Telefon dinlemeleri "istihbari" ya da "adli" nitelikte olabiliyor. Her ikisi de, Telekomünikasyon İletişim Başkanlığı (TİB) aracılığıyla gerçekleşiyor. Her ikisi için de, hâkim kararı gerekli. Yalnız, istihbari nitelikteki dinlemelerde elde edilen kayıtlar, mahkemede delil olarak kullanılamıyor. Buna mukabil, "internete düşen" birçok ses kaydının, istihbari nitelikteki dinlemeler neticesinde kaydedilmiş olması akla yakın. Mahkemede delil sayılmasa dahi, hedefteki kişiler böylece vicdanlarda mahkûm oluyor.
Hanefi Avcı'nın kitabında, yukarıda anlattıklarımla ilgili ve üzerine gidilmesi gerektiğine inandığım bir iddia mevcut. Bazı telefonlar, sadece İMEİ numarası verilerek, "istihbari" olduğu gerekçesiyle, yani bilgi toplamak amacıyla dinlenebiliyormuş. Bazen de, sahte isimler veriliyor ve hâkim fark etmeden önemli kişilerin telefonları bu şekilde kayıt altına alınıyormuş. Adli dinlemeler ise, -dava ile ilgili bir şüpheli söz konusu olduğundan- istismara açık değil. İstihbari nitelikteki dinlemelerde suiistimal yapıldığını TİB Başkanı Fethi Şimşek de kabul etmiş. Gaye istihbarat toplamak olduğundan, telefonun sadece İMEİ numarasıyla bile hâkimden karar çıkartmak mümkünmüş.
Ama her halükârda, bunların kayıtları TİB'de mevcut. Bu yönteme kimlerin, hangi kişiler hakkında başvurduğu kolayca bilinebilir.

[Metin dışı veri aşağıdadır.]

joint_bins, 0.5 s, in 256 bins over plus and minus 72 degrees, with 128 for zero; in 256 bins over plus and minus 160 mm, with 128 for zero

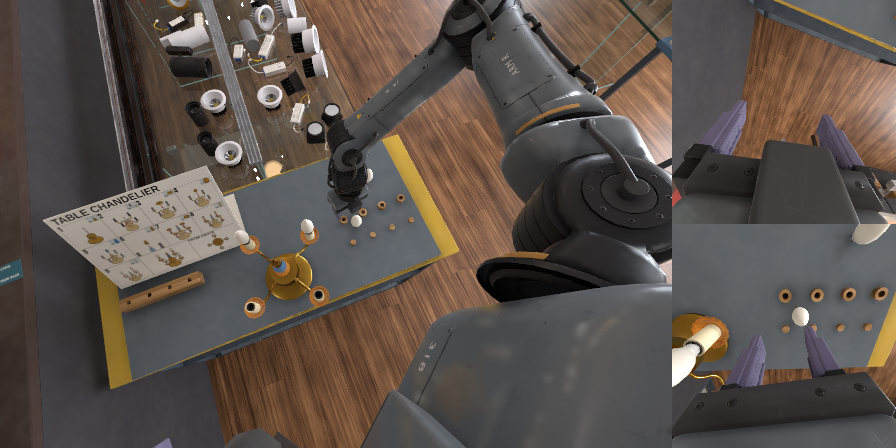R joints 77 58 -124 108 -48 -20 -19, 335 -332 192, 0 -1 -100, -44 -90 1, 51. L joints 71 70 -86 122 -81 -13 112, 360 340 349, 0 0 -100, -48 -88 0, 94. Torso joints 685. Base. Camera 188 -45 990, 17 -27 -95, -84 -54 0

Hem adli, hem istihbari nitelikteki dinlemeleri hâkimden talep etme yetkisine Emniyet'in yanı sıra, Jandarma İstihbarat ve MİT de sahip. Eğer Emniyet'te birileri yetkisini aşarak onu bunu dinliyorsa, Jandarma İstihbarat ve MİT'te de benzer işlere tevessül edenler mutlaka vardır. Bence Avcı'nın kitabı, Pandora'nın kutusunun açılmasını sağlamalı: Yasadışı kim dinleme yapıyorsa, bir an önce ortaya çıkmalı.